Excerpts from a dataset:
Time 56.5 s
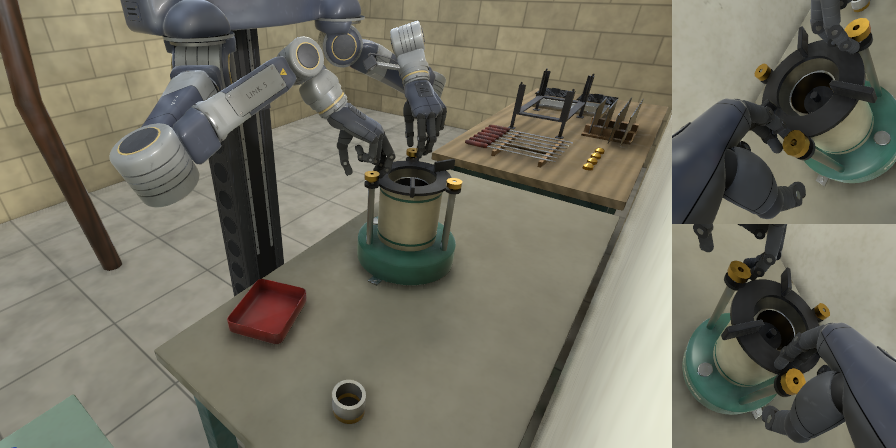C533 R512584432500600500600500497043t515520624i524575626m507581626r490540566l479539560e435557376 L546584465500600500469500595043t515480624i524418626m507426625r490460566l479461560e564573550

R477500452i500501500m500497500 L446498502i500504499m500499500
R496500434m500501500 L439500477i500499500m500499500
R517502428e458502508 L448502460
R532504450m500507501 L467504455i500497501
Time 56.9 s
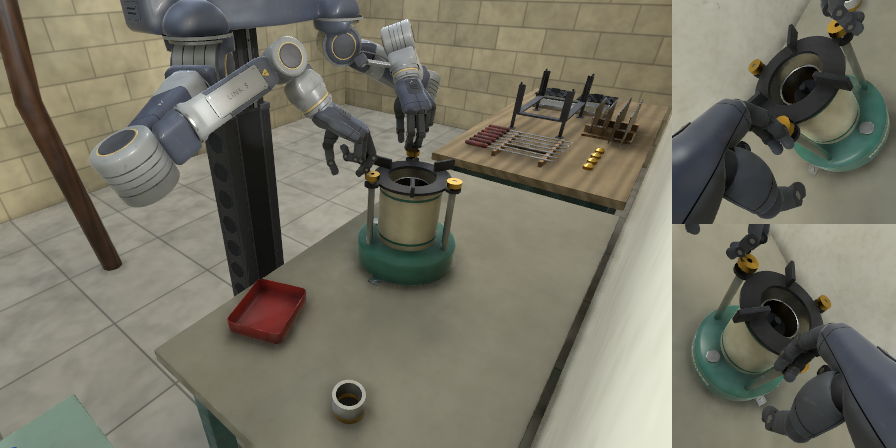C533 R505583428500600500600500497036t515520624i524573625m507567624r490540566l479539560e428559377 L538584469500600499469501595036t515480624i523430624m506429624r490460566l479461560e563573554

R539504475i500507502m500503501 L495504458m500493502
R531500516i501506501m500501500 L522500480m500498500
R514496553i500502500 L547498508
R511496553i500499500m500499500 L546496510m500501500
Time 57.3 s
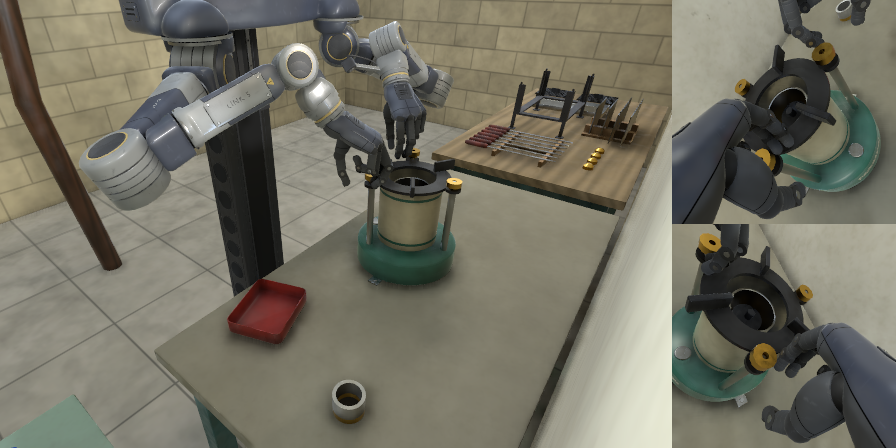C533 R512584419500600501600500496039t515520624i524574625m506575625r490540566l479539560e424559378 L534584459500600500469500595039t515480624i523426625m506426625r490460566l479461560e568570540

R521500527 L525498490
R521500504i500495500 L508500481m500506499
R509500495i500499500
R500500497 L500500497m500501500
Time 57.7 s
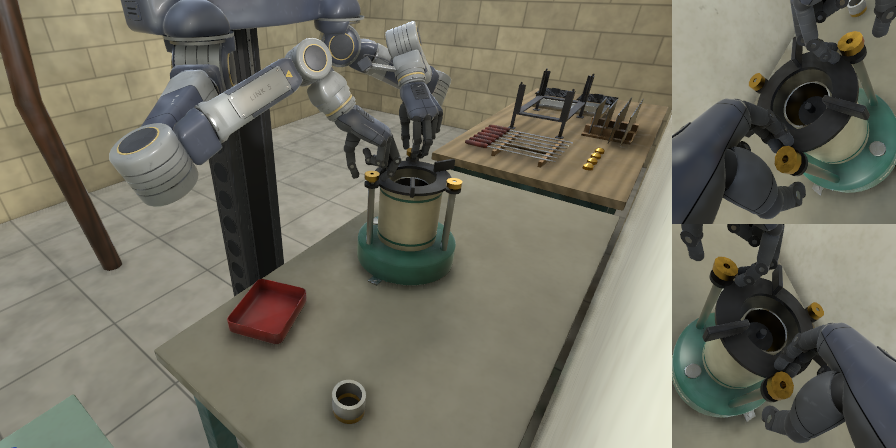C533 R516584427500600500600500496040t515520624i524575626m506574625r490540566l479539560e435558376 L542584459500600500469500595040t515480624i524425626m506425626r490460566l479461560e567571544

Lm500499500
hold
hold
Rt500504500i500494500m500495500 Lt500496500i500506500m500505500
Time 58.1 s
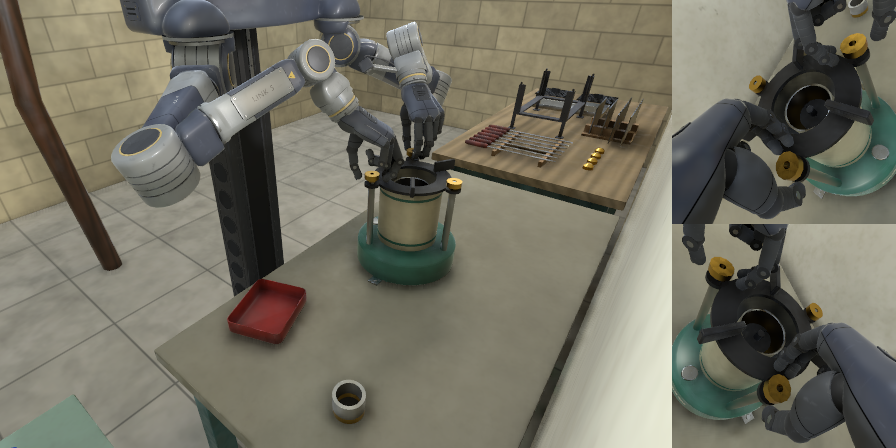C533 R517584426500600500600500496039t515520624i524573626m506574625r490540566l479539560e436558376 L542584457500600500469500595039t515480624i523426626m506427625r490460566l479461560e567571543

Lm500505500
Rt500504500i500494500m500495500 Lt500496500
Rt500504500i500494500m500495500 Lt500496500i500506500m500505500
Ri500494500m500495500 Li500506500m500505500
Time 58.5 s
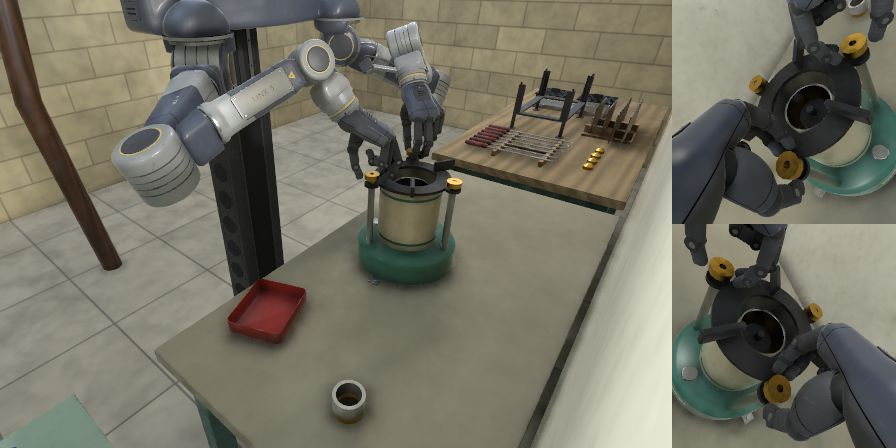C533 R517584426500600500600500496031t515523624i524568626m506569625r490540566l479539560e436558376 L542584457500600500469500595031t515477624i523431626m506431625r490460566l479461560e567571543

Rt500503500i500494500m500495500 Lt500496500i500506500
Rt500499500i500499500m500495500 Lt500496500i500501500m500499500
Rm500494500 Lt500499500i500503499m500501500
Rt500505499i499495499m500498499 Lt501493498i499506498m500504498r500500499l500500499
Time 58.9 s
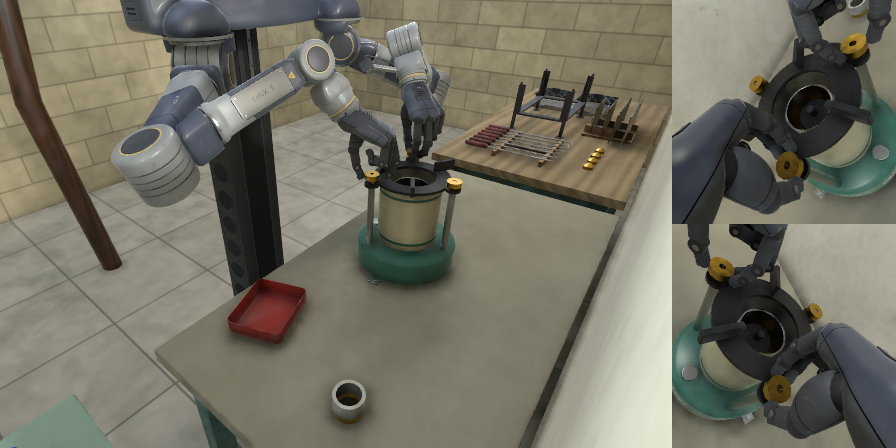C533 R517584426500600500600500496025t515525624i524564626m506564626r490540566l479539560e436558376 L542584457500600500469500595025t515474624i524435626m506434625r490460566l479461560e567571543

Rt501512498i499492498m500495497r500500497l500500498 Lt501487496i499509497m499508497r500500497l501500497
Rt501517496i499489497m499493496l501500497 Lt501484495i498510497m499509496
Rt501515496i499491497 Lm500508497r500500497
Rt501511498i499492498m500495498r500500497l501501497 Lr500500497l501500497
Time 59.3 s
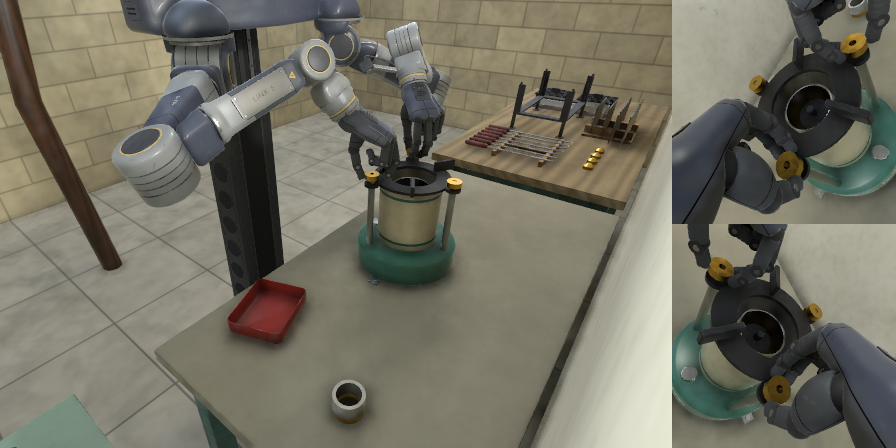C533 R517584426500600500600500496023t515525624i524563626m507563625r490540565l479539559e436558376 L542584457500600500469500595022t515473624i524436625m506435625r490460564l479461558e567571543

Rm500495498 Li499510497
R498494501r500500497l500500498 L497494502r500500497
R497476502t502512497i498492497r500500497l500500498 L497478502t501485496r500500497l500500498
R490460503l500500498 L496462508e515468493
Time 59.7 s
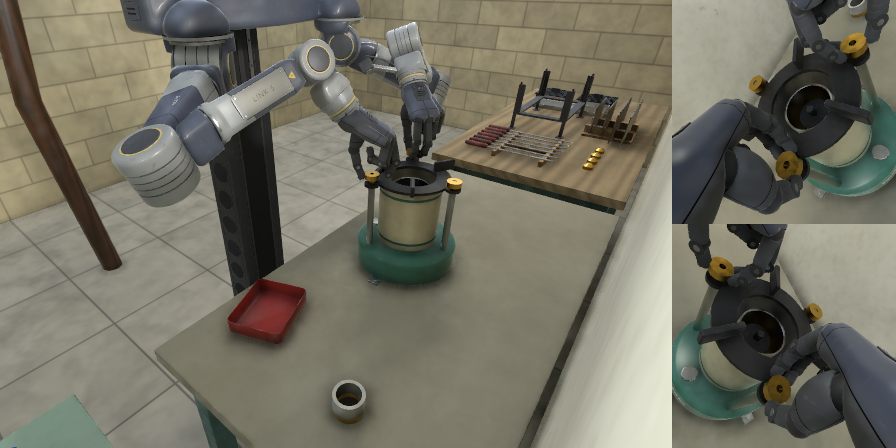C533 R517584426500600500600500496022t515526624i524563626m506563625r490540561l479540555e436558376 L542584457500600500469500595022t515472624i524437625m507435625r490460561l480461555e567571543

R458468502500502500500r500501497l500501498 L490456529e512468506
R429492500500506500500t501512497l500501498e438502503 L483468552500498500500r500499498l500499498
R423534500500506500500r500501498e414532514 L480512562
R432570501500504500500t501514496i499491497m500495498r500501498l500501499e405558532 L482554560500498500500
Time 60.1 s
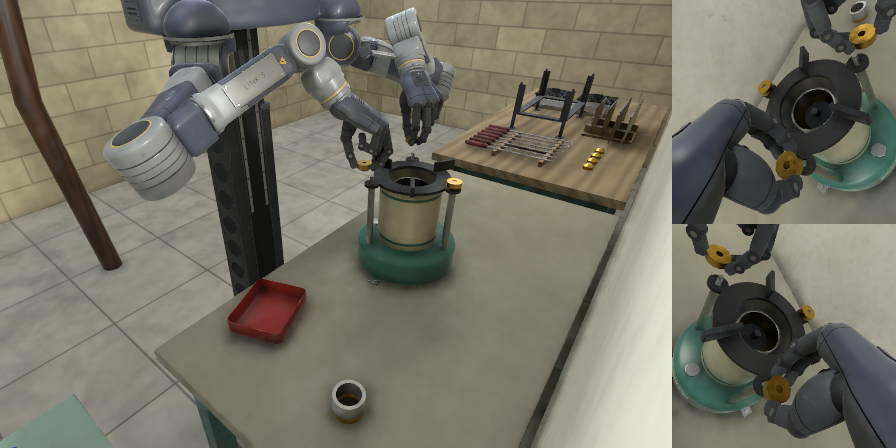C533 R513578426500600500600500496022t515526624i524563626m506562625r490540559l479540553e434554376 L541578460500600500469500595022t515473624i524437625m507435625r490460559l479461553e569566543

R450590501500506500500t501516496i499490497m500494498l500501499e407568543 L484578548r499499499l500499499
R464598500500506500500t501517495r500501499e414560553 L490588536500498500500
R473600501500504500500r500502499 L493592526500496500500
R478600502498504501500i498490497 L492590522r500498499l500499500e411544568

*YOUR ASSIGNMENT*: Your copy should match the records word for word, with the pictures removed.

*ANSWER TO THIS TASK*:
Time 56.5 s
C533 R512584432500600500600500497043t515520624i524575626m507581626r490540566l479539560e435557376 L546584465500600500469500595043t515480624i524418626m507426625r490460566l479461560e564573550

R477500452i500501500m500497500 L446498502i500504499m500499500
R496500434m500501500 L439500477i500499500m500499500
R517502428e458502508 L448502460
R532504450m500507501 L467504455i500497501
Time 56.9 s
C533 R505583428500600500600500497036t515520624i524573625m507567624r490540566l479539560e428559377 L538584469500600499469501595036t515480624i523430624m506429624r490460566l479461560e563573554

R539504475i500507502m500503501 L495504458m500493502
R531500516i501506501m500501500 L522500480m500498500
R514496553i500502500 L547498508
R511496553i500499500m500499500 L546496510m500501500
Time 57.3 s
C533 R512584419500600501600500496039t515520624i524574625m506575625r490540566l479539560e424559378 L534584459500600500469500595039t515480624i523426625m506426625r490460566l479461560e568570540

R521500527 L525498490
R521500504i500495500 L508500481m500506499
R509500495i500499500
R500500497 L500500497m500501500
Time 57.7 s
C533 R516584427500600500600500496040t515520624i524575626m506574625r490540566l479539560e435558376 L542584459500600500469500595040t515480624i524425626m506425626r490460566l479461560e567571544

Lm500499500
hold
hold
Rt500504500i500494500m500495500 Lt500496500i500506500m500505500
Time 58.1 s
C533 R517584426500600500600500496039t515520624i524573626m506574625r490540566l479539560e436558376 L542584457500600500469500595039t515480624i523426626m506427625r490460566l479461560e567571543

Lm500505500
Rt500504500i500494500m500495500 Lt500496500
Rt500504500i500494500m500495500 Lt500496500i500506500m500505500
Ri500494500m500495500 Li500506500m500505500
Time 58.5 s
C533 R517584426500600500600500496031t515523624i524568626m506569625r490540566l479539560e436558376 L542584457500600500469500595031t515477624i523431626m506431625r490460566l479461560e567571543

Rt500503500i500494500m500495500 Lt500496500i500506500
Rt500499500i500499500m500495500 Lt500496500i500501500m500499500
Rm500494500 Lt500499500i500503499m500501500
Rt500505499i499495499m500498499 Lt501493498i499506498m500504498r500500499l500500499
Time 58.9 s
C533 R517584426500600500600500496025t515525624i524564626m506564626r490540566l479539560e436558376 L542584457500600500469500595025t515474624i524435626m506434625r490460566l479461560e567571543

Rt501512498i499492498m500495497r500500497l500500498 Lt501487496i499509497m499508497r500500497l501500497
Rt501517496i499489497m499493496l501500497 Lt501484495i498510497m499509496
Rt501515496i499491497 Lm500508497r500500497
Rt501511498i499492498m500495498r500500497l501501497 Lr500500497l501500497
Time 59.3 s
C533 R517584426500600500600500496023t515525624i524563626m507563625r490540565l479539559e436558376 L542584457500600500469500595022t515473624i524436625m506435625r490460564l479461558e567571543

Rm500495498 Li499510497
R498494501r500500497l500500498 L497494502r500500497
R497476502t502512497i498492497r500500497l500500498 L497478502t501485496r500500497l500500498
R490460503l500500498 L496462508e515468493
Time 59.7 s
C533 R517584426500600500600500496022t515526624i524563626m506563625r490540561l479540555e436558376 L542584457500600500469500595022t515472624i524437625m507435625r490460561l480461555e567571543

R458468502500502500500r500501497l500501498 L490456529e512468506
R429492500500506500500t501512497l500501498e438502503 L483468552500498500500r500499498l500499498
R423534500500506500500r500501498e414532514 L480512562
R432570501500504500500t501514496i499491497m500495498r500501498l500501499e405558532 L482554560500498500500
Time 60.1 s
C533 R513578426500600500600500496022t515526624i524563626m506562625r490540559l479540553e434554376 L541578460500600500469500595022t515473624i524437625m507435625r490460559l479461553e569566543

R450590501500506500500t501516496i499490497m500494498l500501499e407568543 L484578548r499499499l500499499
R464598500500506500500t501517495r500501499e414560553 L490588536500498500500
R473600501500504500500r500502499 L493592526500496500500
R478600502498504501500i498490497 L492590522r500498499l500499500e411544568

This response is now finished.